J'aime mieux être un bon Barbier,
Traînant ma poudreuse mantille;
Tout bon auteur de son métier
Est souvent forcé de piller,
Grapiller,
Houspiller…
 

Un grand coup d'orquestre! Brouuuum!

 
Il vous pille
Chez ses devanciers les Auteurs;
 

Turelu, turelu; les flûtes: Brouuum!..

 
Il grapille,
Dans la Bourse des Amateurs.
 

Tirelan, tirelan tam, tam; les haut bois!

 
Il houspille,
Hélas! à regret le public
Quand il le rassemble en pic-nic (sic)
Pour écouter sa triste affaire…
 

Ah! que c'est bien dit: «Sa triste affaire!» Ici vous entendez, Messieurs: public, pic-nic. Pou, pou, pou, les bassons, reprise vivement; gros violons, moyens violons, petits violons, cors, cornillons, cornets, tambours, tambourins, quintons, flutais, flageolets, galoubets et autres siffleurs de même farine. Sa triste affaire, avons nous dit…

Reprise:
 
D'abord il a fallu la faire,
Souvent ensuite la défaire,
Au gré des acteurs la refaire,
En en parlant n'oser surfaire,
Presque toujours se contrefaire,
Et n'obtenir pour tout salaire
Que les brouhahas du parterre,
La critique du monde entier;
Enfin, pour coup de pied dernier,
La ruade folliculaire.
Ah! quel triste, quel sot métier,
J'aime mieux être un bon Barbier (bis),
un bon Barbier,
bier,
bier.
 
BARTOLO

Assurément, voilà une belle poussée!

LE COMTE, bas à Rosine

Vous avez lu le papier?

ROSINE, bas

Oui, à sa ceinture.

FIGARO

Une telle ariette n'avoir pas été exécutée!
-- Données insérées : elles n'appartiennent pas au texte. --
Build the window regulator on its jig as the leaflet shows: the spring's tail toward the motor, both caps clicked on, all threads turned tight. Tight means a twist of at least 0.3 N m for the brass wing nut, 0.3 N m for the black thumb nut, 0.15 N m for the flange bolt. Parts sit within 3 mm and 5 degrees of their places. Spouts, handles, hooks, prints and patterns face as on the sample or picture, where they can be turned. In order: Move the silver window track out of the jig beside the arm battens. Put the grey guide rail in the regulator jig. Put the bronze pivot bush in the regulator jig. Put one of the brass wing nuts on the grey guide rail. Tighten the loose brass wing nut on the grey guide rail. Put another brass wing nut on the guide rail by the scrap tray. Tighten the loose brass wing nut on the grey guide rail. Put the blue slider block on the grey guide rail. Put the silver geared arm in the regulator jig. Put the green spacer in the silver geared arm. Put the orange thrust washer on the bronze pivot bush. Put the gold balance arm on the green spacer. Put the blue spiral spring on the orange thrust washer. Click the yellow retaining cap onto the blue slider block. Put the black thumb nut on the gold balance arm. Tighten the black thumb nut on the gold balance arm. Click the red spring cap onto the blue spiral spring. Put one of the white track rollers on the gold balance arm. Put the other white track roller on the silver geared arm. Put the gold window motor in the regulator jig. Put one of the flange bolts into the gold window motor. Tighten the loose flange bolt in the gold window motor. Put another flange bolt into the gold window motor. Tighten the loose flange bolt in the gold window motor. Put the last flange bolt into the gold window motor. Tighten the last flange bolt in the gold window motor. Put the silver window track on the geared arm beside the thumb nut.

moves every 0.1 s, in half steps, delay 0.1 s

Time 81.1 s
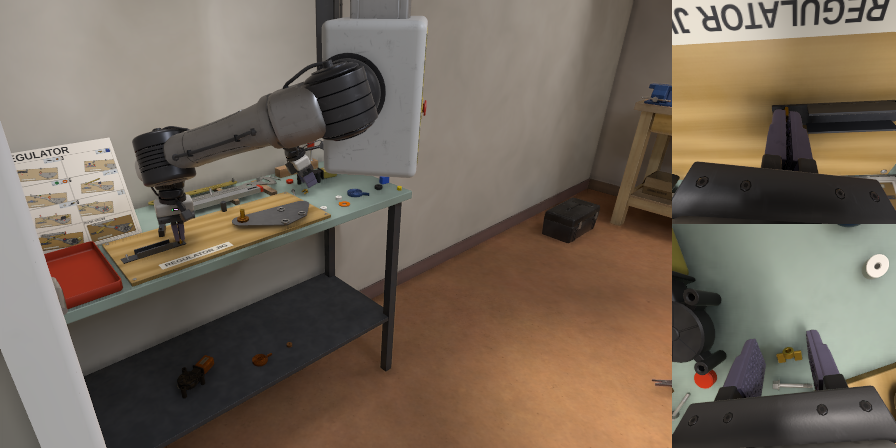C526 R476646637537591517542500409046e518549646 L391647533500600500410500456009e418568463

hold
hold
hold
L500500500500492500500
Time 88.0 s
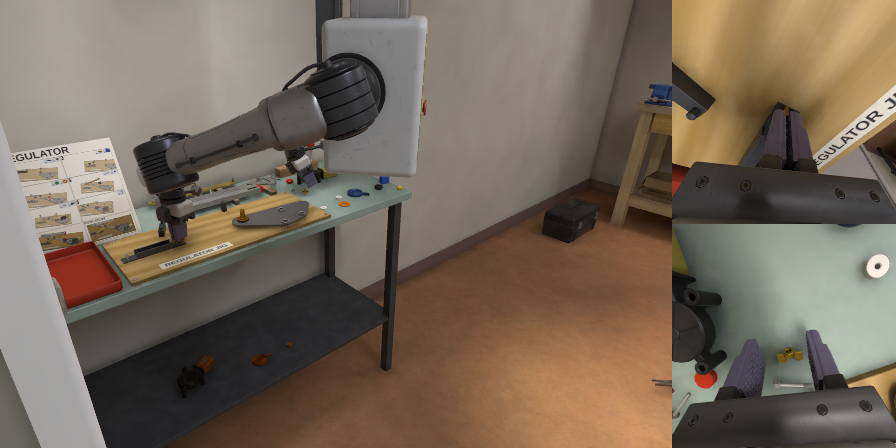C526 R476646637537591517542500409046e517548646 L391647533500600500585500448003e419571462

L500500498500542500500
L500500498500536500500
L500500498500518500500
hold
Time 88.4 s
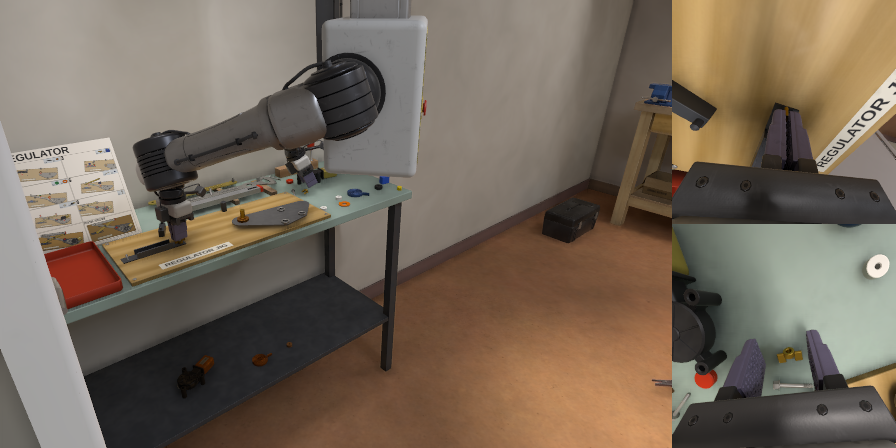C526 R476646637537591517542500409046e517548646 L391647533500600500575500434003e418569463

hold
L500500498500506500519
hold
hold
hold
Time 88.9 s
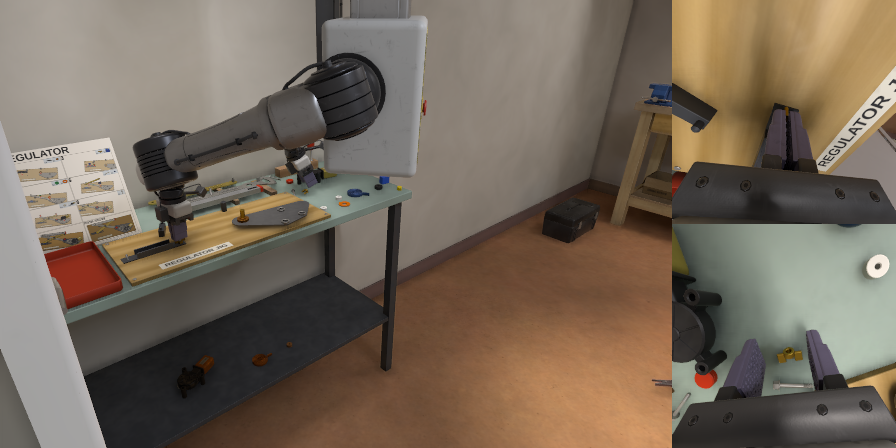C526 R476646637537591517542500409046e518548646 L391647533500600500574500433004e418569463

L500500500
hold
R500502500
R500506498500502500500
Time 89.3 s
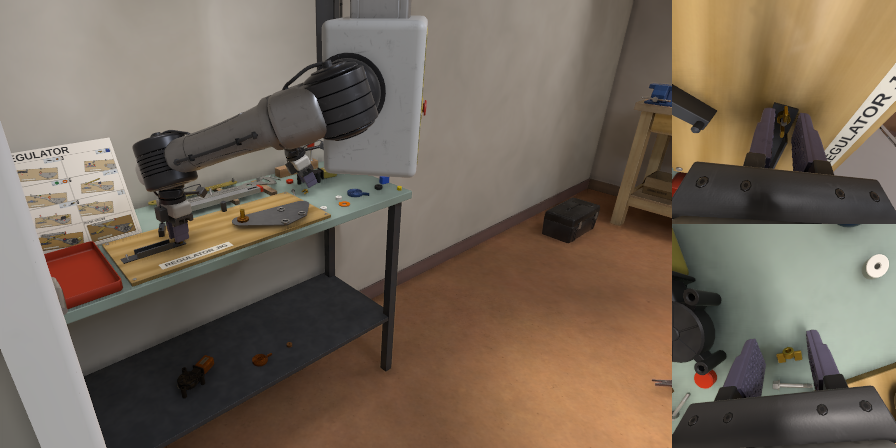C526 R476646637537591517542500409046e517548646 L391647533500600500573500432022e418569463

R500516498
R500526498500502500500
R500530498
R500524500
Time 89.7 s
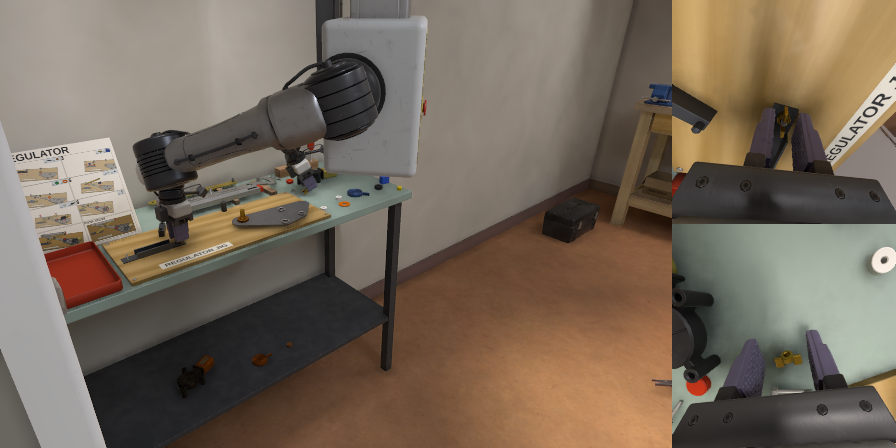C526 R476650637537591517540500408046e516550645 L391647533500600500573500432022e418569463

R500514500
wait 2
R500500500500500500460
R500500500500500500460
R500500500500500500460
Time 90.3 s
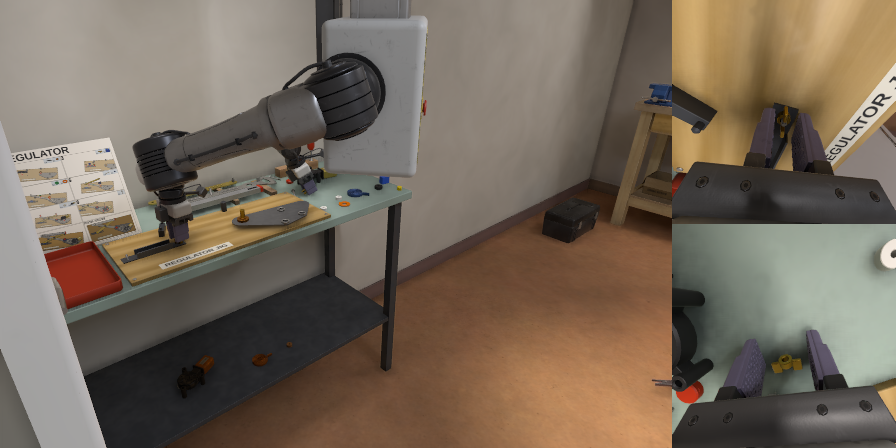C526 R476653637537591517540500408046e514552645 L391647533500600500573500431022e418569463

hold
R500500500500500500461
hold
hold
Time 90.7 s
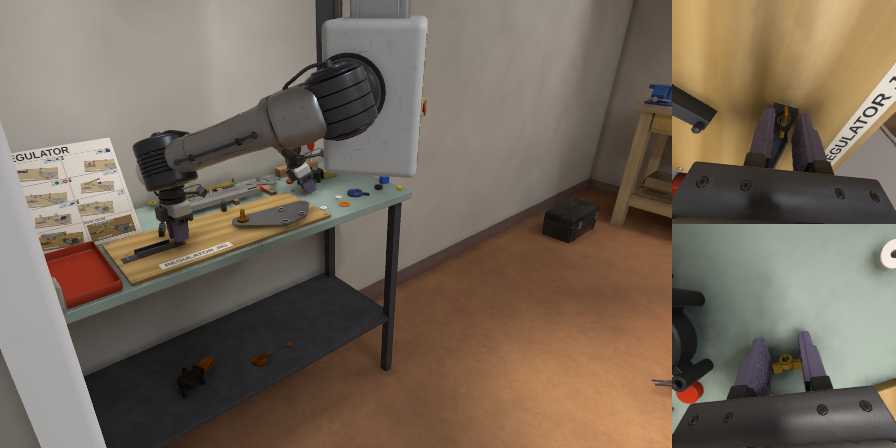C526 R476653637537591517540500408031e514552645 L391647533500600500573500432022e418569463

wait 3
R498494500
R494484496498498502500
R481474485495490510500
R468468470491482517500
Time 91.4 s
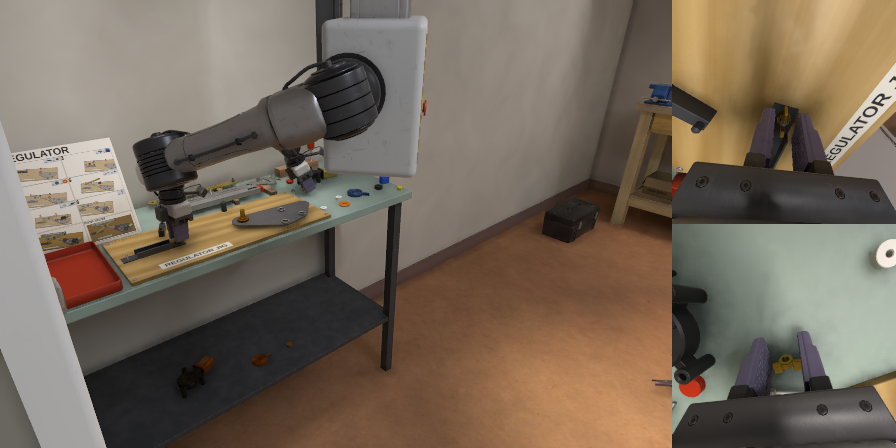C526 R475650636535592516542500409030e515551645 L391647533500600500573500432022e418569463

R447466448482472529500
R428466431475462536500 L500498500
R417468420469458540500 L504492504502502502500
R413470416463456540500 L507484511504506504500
Y eut-il jamais un pareil revers! (Il montre au Comte le dos du papier.)

LE COMTE

Je conçois qu'on s'en occupe. Seriez-vous par hasard celui qu'on nomme ici le Barbier de Séville par excellence?

FIGARO

Monsieur, Excellence vous-même!

LE COMTE

Auteur d'un couplet mis au bas du portrait d'une très-belle dame habillée en sous-tourière?..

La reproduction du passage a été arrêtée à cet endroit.